Inward migration will keep wages low, whilst the rise of robotics and artificial intelligence will cut the need for existing workers. In 2016, an Obama Administration report estimated that just under half of existing jobs are at risk of being eliminated over the next two decades. This does not mean that jobs will not be created at the same time. The Gig economy means that more and more people are working independently and part time.
The arrival of Uber and AirBnB has rebundled consumption and income. Consumption goods (cars and housing) are becoming sources of new income. Excess capacity is being utilized in the new sharing economy. But we have not yet found a way to use the excess capacity of labour. We do not have as yet a Uberlike labour sharing platform, mainly because trust is what prevents us from hiring services of those we do not know.
Last month’s BIS Annual Report warned about the rekindling of inflation, even as the US unemployment level keeps dropping. The Fed is keen to “normalize” interest rates, and even the European Central Bank and Bank of England have signaled concerns about inflation. A lot of analysts wonder whether with increasing robotization, excess capacity and flat wages inflation will flare up. Lower oil prices suggest that there are worries that the US and Europe may perform worse than expected. But with unpredictable geo-politics and climate change, conditions can change rapidly. If the global food supply is shocked by drought or natural disasters, consumer prices may spike up fairly quickly.

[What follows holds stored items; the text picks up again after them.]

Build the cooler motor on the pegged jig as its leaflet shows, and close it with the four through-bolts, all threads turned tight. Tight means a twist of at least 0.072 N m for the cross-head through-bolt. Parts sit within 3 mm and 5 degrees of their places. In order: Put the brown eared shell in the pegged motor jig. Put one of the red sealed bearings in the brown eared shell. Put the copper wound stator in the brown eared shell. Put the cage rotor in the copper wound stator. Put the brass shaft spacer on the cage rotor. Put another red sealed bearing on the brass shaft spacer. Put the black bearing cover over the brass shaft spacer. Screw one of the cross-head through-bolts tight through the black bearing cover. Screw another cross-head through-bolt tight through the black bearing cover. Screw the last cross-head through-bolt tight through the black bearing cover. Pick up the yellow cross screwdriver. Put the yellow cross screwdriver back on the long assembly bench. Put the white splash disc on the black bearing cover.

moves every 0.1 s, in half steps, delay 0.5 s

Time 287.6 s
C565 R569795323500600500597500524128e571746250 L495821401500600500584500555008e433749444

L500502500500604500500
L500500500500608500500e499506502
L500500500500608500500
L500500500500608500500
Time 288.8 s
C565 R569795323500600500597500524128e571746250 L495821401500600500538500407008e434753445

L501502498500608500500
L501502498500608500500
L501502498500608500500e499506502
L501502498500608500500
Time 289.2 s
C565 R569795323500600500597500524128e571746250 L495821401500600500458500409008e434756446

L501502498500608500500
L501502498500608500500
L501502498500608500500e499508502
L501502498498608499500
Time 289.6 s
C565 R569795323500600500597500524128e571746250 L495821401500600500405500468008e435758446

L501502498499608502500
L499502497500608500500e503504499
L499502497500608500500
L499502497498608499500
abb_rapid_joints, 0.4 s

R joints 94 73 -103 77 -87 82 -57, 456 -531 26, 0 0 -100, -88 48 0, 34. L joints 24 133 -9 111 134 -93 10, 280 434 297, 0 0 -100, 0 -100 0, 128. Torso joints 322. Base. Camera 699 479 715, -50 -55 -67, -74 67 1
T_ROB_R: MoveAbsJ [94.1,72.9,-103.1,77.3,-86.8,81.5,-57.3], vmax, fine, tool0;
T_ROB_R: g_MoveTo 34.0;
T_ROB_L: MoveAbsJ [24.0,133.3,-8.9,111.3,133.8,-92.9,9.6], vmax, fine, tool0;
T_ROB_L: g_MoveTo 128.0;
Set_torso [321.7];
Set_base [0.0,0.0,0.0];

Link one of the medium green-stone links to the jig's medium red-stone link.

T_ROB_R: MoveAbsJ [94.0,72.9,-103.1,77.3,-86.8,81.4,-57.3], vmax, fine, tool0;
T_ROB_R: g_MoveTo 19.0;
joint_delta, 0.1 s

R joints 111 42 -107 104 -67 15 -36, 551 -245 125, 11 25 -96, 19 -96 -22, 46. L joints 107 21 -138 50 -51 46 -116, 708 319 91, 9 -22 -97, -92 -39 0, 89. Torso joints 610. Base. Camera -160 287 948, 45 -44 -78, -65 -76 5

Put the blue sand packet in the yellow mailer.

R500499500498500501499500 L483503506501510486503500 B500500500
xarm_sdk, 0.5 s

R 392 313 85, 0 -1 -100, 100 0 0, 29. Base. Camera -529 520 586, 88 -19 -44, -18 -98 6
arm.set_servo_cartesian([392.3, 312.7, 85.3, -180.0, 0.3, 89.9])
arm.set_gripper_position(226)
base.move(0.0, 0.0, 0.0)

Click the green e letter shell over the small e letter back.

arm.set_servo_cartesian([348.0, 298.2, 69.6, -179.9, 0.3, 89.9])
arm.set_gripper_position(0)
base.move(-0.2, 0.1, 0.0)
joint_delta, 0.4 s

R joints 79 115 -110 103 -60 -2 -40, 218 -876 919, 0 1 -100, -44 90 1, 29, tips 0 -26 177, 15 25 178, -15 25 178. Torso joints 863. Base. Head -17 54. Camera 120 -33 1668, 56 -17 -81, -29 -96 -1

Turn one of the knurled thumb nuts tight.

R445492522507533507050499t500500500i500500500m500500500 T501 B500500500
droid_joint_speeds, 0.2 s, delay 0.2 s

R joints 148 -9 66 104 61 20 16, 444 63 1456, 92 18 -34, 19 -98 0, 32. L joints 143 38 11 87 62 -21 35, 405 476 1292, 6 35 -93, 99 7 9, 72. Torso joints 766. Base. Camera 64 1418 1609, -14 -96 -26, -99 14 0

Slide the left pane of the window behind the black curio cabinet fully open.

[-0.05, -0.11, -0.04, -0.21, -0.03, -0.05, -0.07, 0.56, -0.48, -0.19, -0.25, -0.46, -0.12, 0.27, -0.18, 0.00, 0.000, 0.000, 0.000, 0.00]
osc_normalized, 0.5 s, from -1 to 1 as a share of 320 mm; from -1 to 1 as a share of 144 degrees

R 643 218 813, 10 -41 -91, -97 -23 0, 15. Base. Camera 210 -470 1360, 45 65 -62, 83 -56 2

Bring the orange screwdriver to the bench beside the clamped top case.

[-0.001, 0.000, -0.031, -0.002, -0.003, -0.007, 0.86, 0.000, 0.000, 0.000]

Bottom line – the real fear is stagflation – growth stagnation with consumer inflation that worsens social inequality.
The job situation is perilous in many countries. McKinsey estimated that 45 per cent of the global working-age population is under-utilised, namely, unemployed, inactive or underemployed. Furthermore, more than 75 million youth are unemployed, many in the high population growth/low GDP income areas, vulnerable to social unrest.
There is a generational gap in understanding the issue of job creation. The old supply chain benefited the large multinationals and local champions, at the expense of small and medium enterprises (SMEs). The establishment is owned by aging baby-boomers, whereas the start-ups are mostly the young. There are only 45,000 companies listed on global stock exchanges, meaning that millions of smaller companies do not access public equity capital.
Yes many SMEs fail, but as Silicon Valley (and even Shenzhen) experience has shown, their failure gave rise to new creativity and success at the next round. SMEs contribute to nearly half of GDP and two-thirds of job creation. They are the real drivers of change.
We face three crucial imbalances. The regional imbalance occurs because the wealthy countries are aging, whereas the poorer countries are still young. Within countries, the social imbalance stems from growing disparities in income and wealth. The job imbalance is even more skewed – the existing labour force fears retrenchment, whereas the young face intense competition for scarce jobs. These combine to create the swing towards populist and radical views for change.
It is time for our policies to focus on the young and their job creation.
(The writer, a former Central banker, is Distinguished Fellow, Asia Global Institute, University of Hong Kong.)